Historia de la Iglesia
“En verdad fuimos preservados”


“En verdad fuimos preservados”

Cuando Martín Guillermo Rivas tenía trece años, su padre murió de cáncer. “A partir de ese momento”, dijo Martín, “el mundo cambió completamente para nosotros”. La madre de Martín, Leticia, se hizo cargo de él y de sus cinco hermanos, pero tuvieron dificultades económicas.

En 1976, Leticia alquiló una habitación a dos misioneros Santos de los Últimos Días. Ese mismo año, la familia se unió a la Iglesia. “Creo que el hecho de haber conocido el Evangelio”, dijo Martín, “literalmente nos salvó la vida”.

Leticia hizo hincapié en la importancia de la educación para sus hijos. El padre de Martín quería que se convirtiera en médico y que dedicara tiempo a cuidar de los pobres. Martín no tenía los recursos para asistir a la escuela de medicina y, en cambio, siguió una carrera en Contabilidad.

Leticia también enseñó a sus hijos a pagar el diezmo cuando era difícil hacerlo. Ellos le preguntaron: “¿Por qué hay que pagar el diezmo si sabes que necesitamos zapatos?”. Ella respondió que sabía que si pagaba el diezmo nunca les faltaría comida en su casa. Martín relacionó la lección de su madre con los tiempos difíciles que enfrentaron los nicaragüenses y la Iglesia local durante y después de la guerra civil de 1979. “Se requería mucha fe de los miembros”, dijo él.

Mientras vivían en Bello Horizonte, Martín y otros jóvenes vigilaban la capilla local, aunque los líderes les dijeron que no se resistieran si una turba intentaba usar la violencia. Una noche, Martín estaba en la capilla cuando llegó uno de esos grupos y lo echaron a él y a los otros jóvenes.

En esa época, los misioneros extranjeros que prestaban servicio en Nicaragua fueron enviados a casa y los miembros locales se hicieron cargo de la obra. Martín prestó servicio como misionero local. Una noche regresaba a casa cargando un voluminoso proyector y se alarmó cuando un vehículo de la Guardia Nacional se le acercó por detrás. Martín estaba sobresaltado porque la Guardia Nacional había estado asesinando a jóvenes que encontraban en las calles dado que sospechaban que eran guerrilleros. El enorme proyector podría verse como explosivos, lo que haría que Martín pareciera una gran amenaza.

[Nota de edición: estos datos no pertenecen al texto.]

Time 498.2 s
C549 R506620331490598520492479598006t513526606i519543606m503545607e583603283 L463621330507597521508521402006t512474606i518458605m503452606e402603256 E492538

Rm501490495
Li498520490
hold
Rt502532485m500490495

Los faros del automóvil proyectaron su sombra en la pared. “No era mi sombra; era la sombra de un adulto y me di cuenta de que por eso no me detuvieron”.

Leticia y Martín también estaban preocupados por el servicio militar obligatorio del Gobierno nicaragüense para los jóvenes en ese momento. No querían que Martín y sus hermanos lucharan en lo que consideraban un conflicto fratricida. Durante un tiempo, se escondieron del llamado al servicio, pero con el tiempo la presión de los oficiales militares se intensificó, lo que provocó que despidieran a Martín del trabajo y la familia se mudó para evitar a los informantes del vecindario.

Cuando el élder Gene R. Cook y el élder Richard G. Scott, del Primer Cuórum de los Setenta, pasaron la noche en la casa de los Rivas durante una visita, Leticia le preguntó al élder Scott qué pensaba que debían hacer. Él prometió a Leticia y a sus hijos que, si prestaban servicio en el ejército y eran obedientes a los mandamientos, sobrevivirían. La promesa se cumplió. “En verdad fuimos preservados”, dijo Martín.